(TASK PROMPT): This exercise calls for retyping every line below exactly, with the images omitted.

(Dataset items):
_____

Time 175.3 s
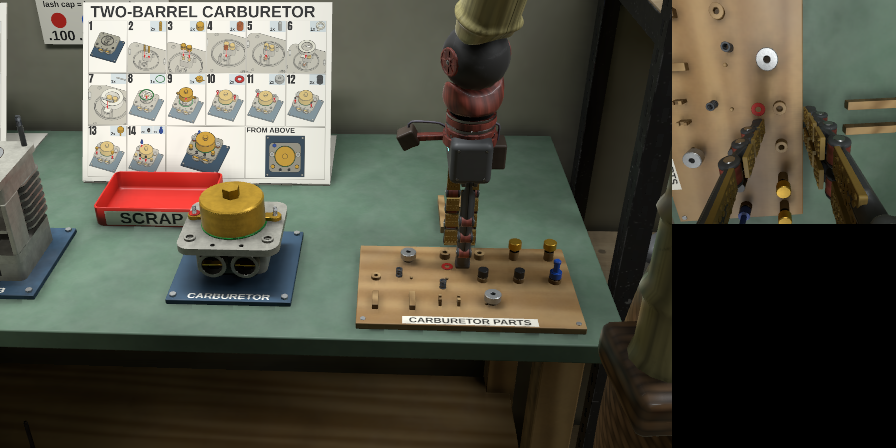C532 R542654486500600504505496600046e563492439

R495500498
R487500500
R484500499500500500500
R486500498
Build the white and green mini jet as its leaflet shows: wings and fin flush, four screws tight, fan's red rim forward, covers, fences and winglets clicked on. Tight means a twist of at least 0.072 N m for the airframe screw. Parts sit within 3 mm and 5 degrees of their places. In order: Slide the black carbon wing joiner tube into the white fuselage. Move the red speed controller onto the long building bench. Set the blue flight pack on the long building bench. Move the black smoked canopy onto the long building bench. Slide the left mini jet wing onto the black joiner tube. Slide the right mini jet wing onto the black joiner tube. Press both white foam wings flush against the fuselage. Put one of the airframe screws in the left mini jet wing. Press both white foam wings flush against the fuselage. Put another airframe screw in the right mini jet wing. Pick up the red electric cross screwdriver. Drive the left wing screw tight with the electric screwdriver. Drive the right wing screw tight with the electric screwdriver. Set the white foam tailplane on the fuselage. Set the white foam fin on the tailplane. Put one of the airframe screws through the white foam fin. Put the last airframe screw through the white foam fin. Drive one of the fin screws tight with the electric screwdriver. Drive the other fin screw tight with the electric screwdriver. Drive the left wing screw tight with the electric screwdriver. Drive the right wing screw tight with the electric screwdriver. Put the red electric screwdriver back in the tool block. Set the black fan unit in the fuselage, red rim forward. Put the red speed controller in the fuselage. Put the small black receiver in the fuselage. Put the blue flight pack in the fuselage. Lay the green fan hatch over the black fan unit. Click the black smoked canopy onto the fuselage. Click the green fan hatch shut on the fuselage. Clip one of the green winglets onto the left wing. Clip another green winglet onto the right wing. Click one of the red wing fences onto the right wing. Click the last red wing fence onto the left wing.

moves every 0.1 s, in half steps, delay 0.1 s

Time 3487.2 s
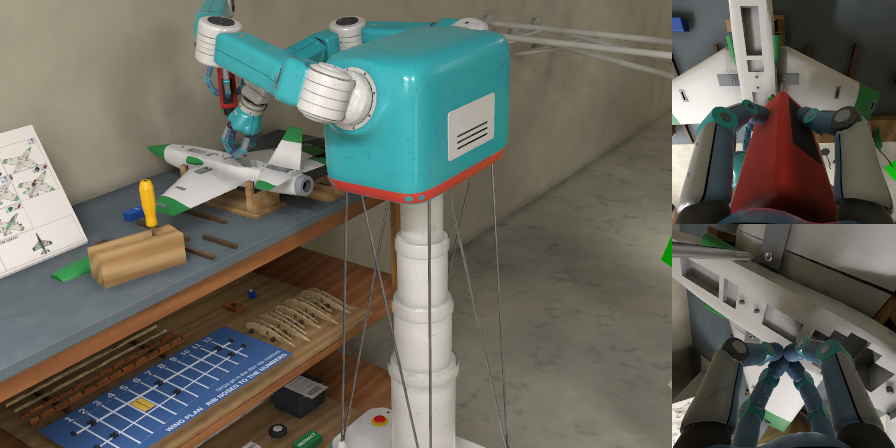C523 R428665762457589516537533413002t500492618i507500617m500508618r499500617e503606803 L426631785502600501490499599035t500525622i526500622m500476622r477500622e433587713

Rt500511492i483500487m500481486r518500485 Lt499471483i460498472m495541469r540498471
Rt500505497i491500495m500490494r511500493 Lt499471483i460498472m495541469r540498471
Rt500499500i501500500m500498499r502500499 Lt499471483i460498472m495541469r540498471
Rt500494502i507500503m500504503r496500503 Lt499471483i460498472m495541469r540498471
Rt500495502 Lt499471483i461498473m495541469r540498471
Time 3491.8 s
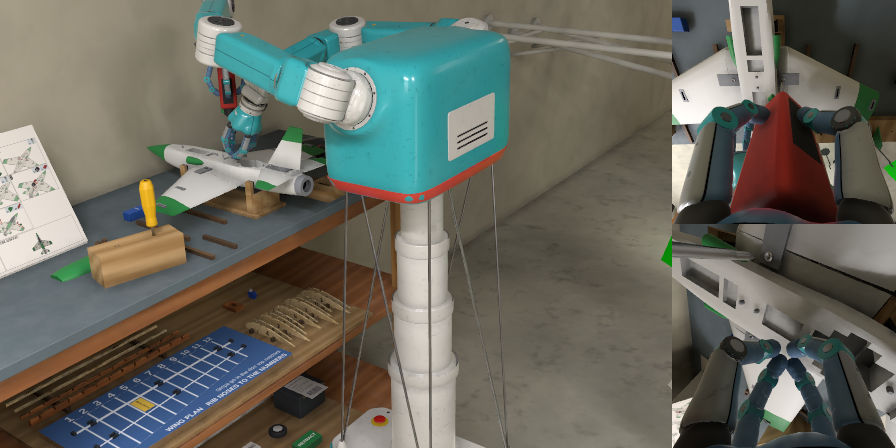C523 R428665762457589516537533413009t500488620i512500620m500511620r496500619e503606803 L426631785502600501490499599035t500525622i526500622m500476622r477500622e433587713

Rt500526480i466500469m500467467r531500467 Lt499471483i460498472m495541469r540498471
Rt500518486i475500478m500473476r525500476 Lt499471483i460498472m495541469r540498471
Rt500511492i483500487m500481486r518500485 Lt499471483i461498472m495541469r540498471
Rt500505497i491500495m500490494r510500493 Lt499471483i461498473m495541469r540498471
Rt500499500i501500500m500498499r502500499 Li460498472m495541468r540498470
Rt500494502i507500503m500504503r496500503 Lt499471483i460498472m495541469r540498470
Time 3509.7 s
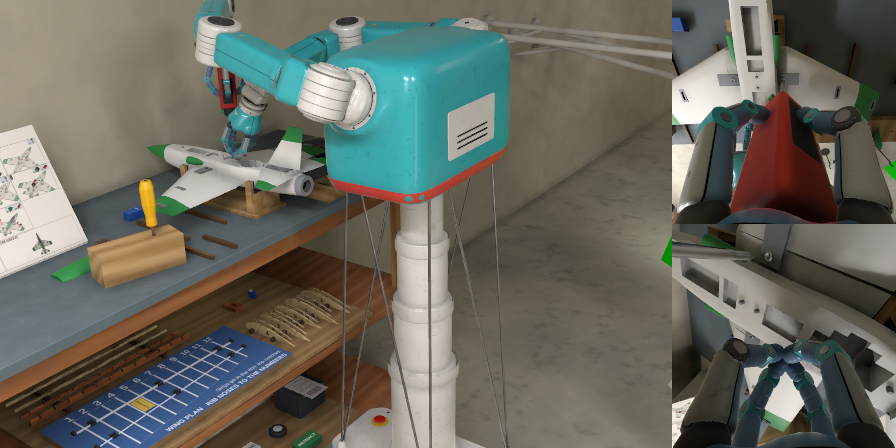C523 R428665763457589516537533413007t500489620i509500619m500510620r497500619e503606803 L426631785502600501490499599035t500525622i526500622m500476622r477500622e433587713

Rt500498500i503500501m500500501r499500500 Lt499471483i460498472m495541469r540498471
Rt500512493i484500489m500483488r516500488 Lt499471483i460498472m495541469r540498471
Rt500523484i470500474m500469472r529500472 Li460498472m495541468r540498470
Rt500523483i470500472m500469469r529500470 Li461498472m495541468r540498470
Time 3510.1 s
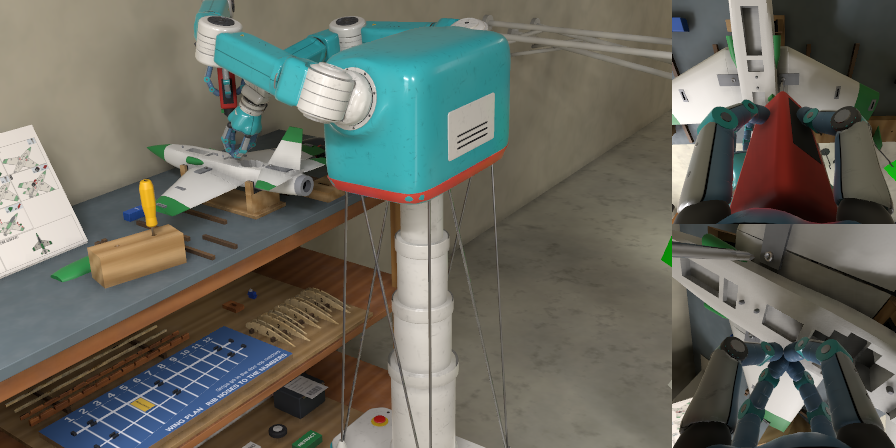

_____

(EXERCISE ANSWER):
Time 175.3 s
C532 R542654486500600504505496600046e563492439

R495500498
R487500500
R484500499500500500500
R486500498
Build the white and green mini jet as its leaflet shows: wings and fin flush, four screws tight, fan's red rim forward, covers, fences and winglets clicked on. Tight means a twist of at least 0.072 N m for the airframe screw. Parts sit within 3 mm and 5 degrees of their places. In order: Slide the black carbon wing joiner tube into the white fuselage. Move the red speed controller onto the long building bench. Set the blue flight pack on the long building bench. Move the black smoked canopy onto the long building bench. Slide the left mini jet wing onto the black joiner tube. Slide the right mini jet wing onto the black joiner tube. Press both white foam wings flush against the fuselage. Put one of the airframe screws in the left mini jet wing. Press both white foam wings flush against the fuselage. Put another airframe screw in the right mini jet wing. Pick up the red electric cross screwdriver. Drive the left wing screw tight with the electric screwdriver. Drive the right wing screw tight with the electric screwdriver. Set the white foam tailplane on the fuselage. Set the white foam fin on the tailplane. Put one of the airframe screws through the white foam fin. Put the last airframe screw through the white foam fin. Drive one of the fin screws tight with the electric screwdriver. Drive the other fin screw tight with the electric screwdriver. Drive the left wing screw tight with the electric screwdriver. Drive the right wing screw tight with the electric screwdriver. Put the red electric screwdriver back in the tool block. Set the black fan unit in the fuselage, red rim forward. Put the red speed controller in the fuselage. Put the small black receiver in the fuselage. Put the blue flight pack in the fuselage. Lay the green fan hatch over the black fan unit. Click the black smoked canopy onto the fuselage. Click the green fan hatch shut on the fuselage. Clip one of the green winglets onto the left wing. Clip another green winglet onto the right wing. Click one of the red wing fences onto the right wing. Click the last red wing fence onto the left wing.

moves every 0.1 s, in half steps, delay 0.1 s

Time 3487.2 s
C523 R428665762457589516537533413002t500492618i507500617m500508618r499500617e503606803 L426631785502600501490499599035t500525622i526500622m500476622r477500622e433587713

Rt500511492i483500487m500481486r518500485 Lt499471483i460498472m495541469r540498471
Rt500505497i491500495m500490494r511500493 Lt499471483i460498472m495541469r540498471
Rt500499500i501500500m500498499r502500499 Lt499471483i460498472m495541469r540498471
Rt500494502i507500503m500504503r496500503 Lt499471483i460498472m495541469r540498471
Rt500495502 Lt499471483i461498473m495541469r540498471
Time 3491.8 s
C523 R428665762457589516537533413009t500488620i512500620m500511620r496500619e503606803 L426631785502600501490499599035t500525622i526500622m500476622r477500622e433587713

Rt500526480i466500469m500467467r531500467 Lt499471483i460498472m495541469r540498471
Rt500518486i475500478m500473476r525500476 Lt499471483i460498472m495541469r540498471
Rt500511492i483500487m500481486r518500485 Lt499471483i461498472m495541469r540498471
Rt500505497i491500495m500490494r510500493 Lt499471483i461498473m495541469r540498471
Rt500499500i501500500m500498499r502500499 Li460498472m495541468r540498470
Rt500494502i507500503m500504503r496500503 Lt499471483i460498472m495541469r540498470
Time 3509.7 s
C523 R428665763457589516537533413007t500489620i509500619m500510620r497500619e503606803 L426631785502600501490499599035t500525622i526500622m500476622r477500622e433587713

Rt500498500i503500501m500500501r499500500 Lt499471483i460498472m495541469r540498471
Rt500512493i484500489m500483488r516500488 Lt499471483i460498472m495541469r540498471
Rt500523484i470500474m500469472r529500472 Li460498472m495541468r540498470
Rt500523483i470500472m500469469r529500470 Li461498472m495541468r540498470
Time 3510.1 s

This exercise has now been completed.